Monday, June 5, 2023
HomeMama NaturalDIY Window Seat Between Bookcases

DIY Window Seat Between Bookcases

Looking for extra storage and charm? Find out how to build a window seat between two bookcases with this DIY window seat tutorial.

I’m all about efficiency, including when it comes to home improvement. If I can add charm, function, storage, and value to my home in one fell swoop… You better believe I’m interested! And a DIY window seat with built-in bookcases checked all those boxes.

A window seat is best installed as a nook of sorts. In order to do this, you need sides to your window bench seat. If you have a bay window or recessed window, then that’s a great spot to build a bench seat with storage. If you don’t, then cabinets and bookcases are a great alternative.

We chose to build ours at one end of our primary bedroom. It’s not a very big room, but it is wider than it is deep, so it feels comfortable to add some built-in cabinetry on one end. The wall began completely blank except for the window.

It is approximately 12 feet wide with a 70″ window in the middle. Let me show you how we built it, then I’ll answer a few FAQs at the bottom of the post.

We built ours using the following materials, but you will need sizes and amounts to match your space.

I want to show you the general process, rather than exact dimensions and instructions, so that you can adapt the project to your own space. *Note: I painted some of this before installation and some after…

Also, we had an electrician come before we began installation to wire for plugs and lights. This is optional, but a good option!

Measure the width of your window. The seat will need to be at least the width of the window so that it can die into the sides of the cabinets and bookcases on either side of the window. Find pre-made cabinets (these are the ones we bought) to fit your space. You can rip down 1x__ boards, as needed to fill gaps between cabinets.

We used these unfinished wood cabinets for the bench portion. 12″ is a little low for a window seat, but once we added the base frame and the bench top, it’s perfect at ~18″H. It is also a little shallow for a seat, but see FAQs to see how we solved that. Determine the desired width of your bookcases and get 30H x 12D wall cabinets of that width.

Turn 2×6’s (or you can use 2×4’s, but we chose 2×6 because we wanted the extra height so the bench top would be a comfortable sitting height) on their sides and create boxes the same size as the cabinets.

Attach these to wall or floor studs.

If your pre-made cabinets have unfinished sides, be sure to glue and clamp 1/4″ plywood or some other finishing material to the exposed sides so you can prime and paint them later.

Fit your cabinets onto the base frames and secure into wall studs or directly into the base frames.

Use 3/4″ piece of plywood to create tops for all your cabinets. Be sure to use a single piece for the window bench seat, if possible.
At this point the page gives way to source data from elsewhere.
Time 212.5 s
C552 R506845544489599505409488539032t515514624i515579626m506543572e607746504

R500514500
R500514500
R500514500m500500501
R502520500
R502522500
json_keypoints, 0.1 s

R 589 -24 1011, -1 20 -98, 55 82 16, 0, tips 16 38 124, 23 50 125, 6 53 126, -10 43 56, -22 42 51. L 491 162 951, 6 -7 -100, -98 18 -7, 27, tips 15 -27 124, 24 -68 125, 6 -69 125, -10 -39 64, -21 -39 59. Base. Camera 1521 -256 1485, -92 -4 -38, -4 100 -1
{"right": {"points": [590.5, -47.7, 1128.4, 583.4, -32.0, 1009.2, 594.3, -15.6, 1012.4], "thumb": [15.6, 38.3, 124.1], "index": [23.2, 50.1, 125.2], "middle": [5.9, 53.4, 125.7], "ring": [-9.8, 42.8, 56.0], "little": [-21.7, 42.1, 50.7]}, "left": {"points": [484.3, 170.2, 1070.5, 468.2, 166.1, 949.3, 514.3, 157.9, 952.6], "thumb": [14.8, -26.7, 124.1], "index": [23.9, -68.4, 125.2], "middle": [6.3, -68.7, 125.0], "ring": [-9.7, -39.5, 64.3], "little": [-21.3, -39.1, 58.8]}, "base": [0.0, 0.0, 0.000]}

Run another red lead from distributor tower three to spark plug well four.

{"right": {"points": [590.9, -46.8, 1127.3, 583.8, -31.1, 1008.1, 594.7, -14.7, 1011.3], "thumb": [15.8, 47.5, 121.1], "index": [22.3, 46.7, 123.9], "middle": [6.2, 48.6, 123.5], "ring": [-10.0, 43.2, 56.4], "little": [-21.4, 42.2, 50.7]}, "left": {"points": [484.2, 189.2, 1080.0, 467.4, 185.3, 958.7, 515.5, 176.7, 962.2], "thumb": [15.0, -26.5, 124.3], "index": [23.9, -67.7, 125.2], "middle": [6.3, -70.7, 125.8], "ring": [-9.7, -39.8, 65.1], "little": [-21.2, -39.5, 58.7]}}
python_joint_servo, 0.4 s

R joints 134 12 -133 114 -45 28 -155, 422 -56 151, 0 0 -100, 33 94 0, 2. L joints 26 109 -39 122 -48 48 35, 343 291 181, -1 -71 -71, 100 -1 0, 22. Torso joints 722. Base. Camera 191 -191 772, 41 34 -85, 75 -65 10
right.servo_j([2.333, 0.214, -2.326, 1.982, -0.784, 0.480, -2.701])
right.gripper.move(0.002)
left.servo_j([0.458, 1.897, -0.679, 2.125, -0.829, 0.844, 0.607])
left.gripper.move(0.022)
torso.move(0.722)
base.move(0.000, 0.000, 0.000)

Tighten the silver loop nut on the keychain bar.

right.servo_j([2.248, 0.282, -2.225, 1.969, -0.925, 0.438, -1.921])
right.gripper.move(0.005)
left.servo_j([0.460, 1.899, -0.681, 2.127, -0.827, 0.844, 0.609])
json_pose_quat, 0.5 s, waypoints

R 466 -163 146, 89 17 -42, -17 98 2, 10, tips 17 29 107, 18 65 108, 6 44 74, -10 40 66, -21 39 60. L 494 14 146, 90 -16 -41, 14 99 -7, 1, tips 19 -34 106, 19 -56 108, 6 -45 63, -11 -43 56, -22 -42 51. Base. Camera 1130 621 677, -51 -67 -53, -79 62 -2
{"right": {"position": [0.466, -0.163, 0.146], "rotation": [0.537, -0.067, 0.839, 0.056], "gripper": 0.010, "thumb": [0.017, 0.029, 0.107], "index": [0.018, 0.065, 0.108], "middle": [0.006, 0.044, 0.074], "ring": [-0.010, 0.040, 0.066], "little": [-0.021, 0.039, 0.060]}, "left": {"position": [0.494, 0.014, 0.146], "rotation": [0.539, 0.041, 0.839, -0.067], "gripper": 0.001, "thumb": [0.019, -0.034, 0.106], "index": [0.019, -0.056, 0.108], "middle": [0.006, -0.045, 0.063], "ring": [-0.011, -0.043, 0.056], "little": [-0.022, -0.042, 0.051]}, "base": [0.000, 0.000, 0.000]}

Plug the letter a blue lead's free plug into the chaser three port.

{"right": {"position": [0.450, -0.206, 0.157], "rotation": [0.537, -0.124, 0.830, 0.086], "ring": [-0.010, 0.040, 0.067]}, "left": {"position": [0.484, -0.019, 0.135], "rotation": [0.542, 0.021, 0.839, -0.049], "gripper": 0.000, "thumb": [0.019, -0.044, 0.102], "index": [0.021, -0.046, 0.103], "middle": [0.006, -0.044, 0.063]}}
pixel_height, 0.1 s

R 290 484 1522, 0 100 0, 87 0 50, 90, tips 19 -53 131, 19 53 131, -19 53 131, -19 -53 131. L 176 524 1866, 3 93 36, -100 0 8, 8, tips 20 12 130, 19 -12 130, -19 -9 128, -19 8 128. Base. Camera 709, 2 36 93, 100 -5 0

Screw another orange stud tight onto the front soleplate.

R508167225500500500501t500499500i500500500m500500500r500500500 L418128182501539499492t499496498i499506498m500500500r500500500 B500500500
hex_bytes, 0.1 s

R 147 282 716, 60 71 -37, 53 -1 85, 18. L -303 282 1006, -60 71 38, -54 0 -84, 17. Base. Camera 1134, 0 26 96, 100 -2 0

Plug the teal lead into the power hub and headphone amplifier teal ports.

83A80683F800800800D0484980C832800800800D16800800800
Use 3/4″ plywood to build simple bookcases (we did sides and tops; we did not bother to do a bottom since they would be sitting directly on the cabinet tops we made). Backs are optional. We used 1/4″ plywood so it would have a smooth back, but if you don’t mind having your wall texture show, then backs are not required.

If you are lucky enough to find a pre-made bookcase that fits the size of your space, no need to start from scratch! Just slide them in on top of your taller cabinets and use trim pieces and caulk to cover the seams later.

Use screws (drilling up from underneath) if possible or finishing nails to attach the tops you made to the cabinets. Place the bookcases on top of the taller cabinets and secure into the wall and cabinet tops using pocket holes.

Use your 1×10 and 1×2’s to cover the exposed plywood edges on the cabinet tops and bookcase. We used 1×10 across the top and 1×2 on all the other edges.

Finish out the unit with baseboards, quarter round, and crown molding. We used quarter round around the top of the bench seat to cover the gap, and we used a double layer of crown molding to add interest.

Fill all nail holes, caulk all seams, prime all wood, and paint it with trim paint.

How do you make a basic window seat?

The simplest way is to use pre-made cabinet boxes and trim them out in your space. IKEA, Home Depot, Lowes, and even online retailers are good places to start.

For the actual window seat (not the bookcases on either side), you want to make sure you have a comfortable depth for sitting. 12″ cabinets were the most affordable option, but we found 16″ was needed for a comfortable seat, so we just installed the cabinets 4″ away from the wall and added supports at the back for the bench top.

How tall should a window seat be?

Normal chair height is 17-20″, so the target would be somewhere near that while coming close to the bottom of the window.

How wide should a window seat be?

At least as wide as the window.

What is the best material for a window seat?

I always try to use real wood when possible. The cabinets we chose had particle board sides, but the cabinet doors and frames were oak. 3/4″ plywood for the window bench is sturdy enough not to bow under a person’s weight. Mdf is a reasonable material, as well.

How do you make a padded window seat?

I actually haven’t done this yet (we just have throw pillows at the moment), but you could easily add a window seat cushion. If you have a tricky size, then purchasing foam and covering it in fabric is a great diy project.